- Occupations: Artist, Educator, Editor
- Website: http://www.maggiegroat.com/

= Maggie Groat =

Canadian artist and educator

Maggie Groat is an artist and educator who lives in Canada. She received her Master of Fine Arts at the University of Guelph in 2010. Groat has taught at the University of Guelph, University of Toronto, and at Emily Carr University of Art and Design, where she was the Audain Artist Scholar in Residence in 2014.

== Artistic Practice ==
Groat has a research-based practice and works with a wide range of media, including collage, works on paper, sculpture, textiles, site-specific interventions, and publications. Her work addresses marginalized ways of knowing, salvage practices, and the relationships and reconnections to place through a hybrid Indigenous and settler perspective.

== Awards ==
In 2017, the Kitchener-Waterloo Art Gallery won the Ontario Association of Art Galleries annual award for Groat's exhibition, Maggie Groat: Sun also Seasons, and an honourable mention in the art book category for ALMANAC, which Groat had edited.
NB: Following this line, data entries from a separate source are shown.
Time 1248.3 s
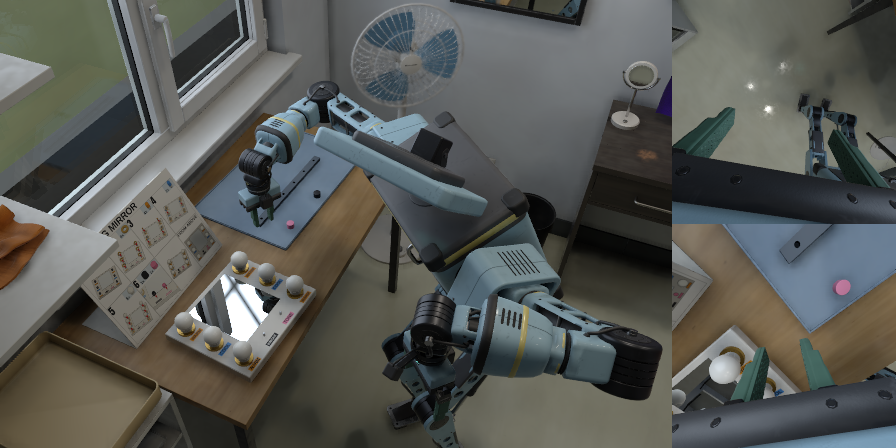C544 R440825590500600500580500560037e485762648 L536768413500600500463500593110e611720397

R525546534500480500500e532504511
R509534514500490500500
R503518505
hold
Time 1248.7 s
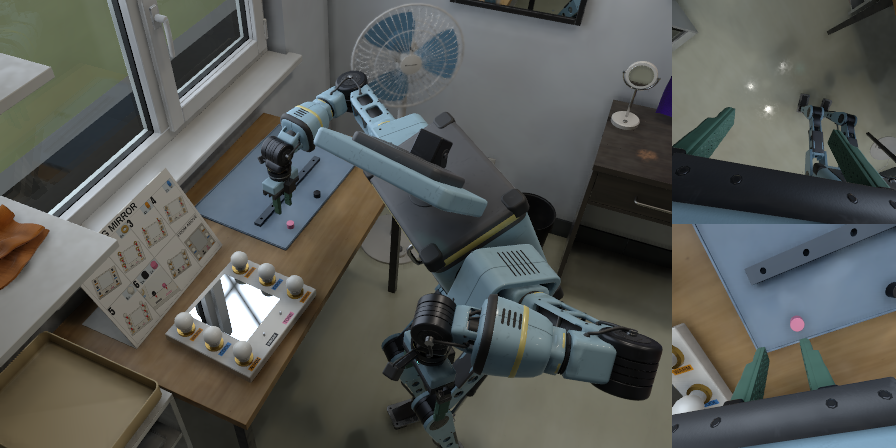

In 2015 and 2018, Groat was nominated and long listed for the Sobey Art Award.

In 2012, Groat won the Artists' Book of the Moment for Studies For Possible Futures.

== Select exhibitions ==
In 2018, Groat exhibited at the Or Gallery in Vancouver, with Joar Nango and Leya Tess. The exhibition was titled We Built a House Out of the Things We Had Gathered and was curated by Laurie White.

- Soundings: An Exhibition in Five Parts (2019-2023 touring), curated by Candice Hopkins and Dylan Robinson, organized by Agnes Etherington Art Centre, Queens University, Canada and Independent Curators International (ICI). The exhibition toured multiple galleries, including the Morris and Helen Belkin Art Gallery.
- Intervals (2020), digital image commission presented by Mercer Union.
- The Life of Things (2019), at MOMENTA Biennale de L'image in Montreal.
- Object Lessons (2018), curated by Beatriz Asfora at the Kitchener-Waterloo Art Gallery.
- Sun also Seasons (2017), solo exhibition at the Kitchener-Waterloo Art Gallery.
- Reading the Line (2015), group exhibition with Alma Alloro, Anne Low, Tanya Lukin Linklater, and Lis Rhodes at Western Front artist-run centre.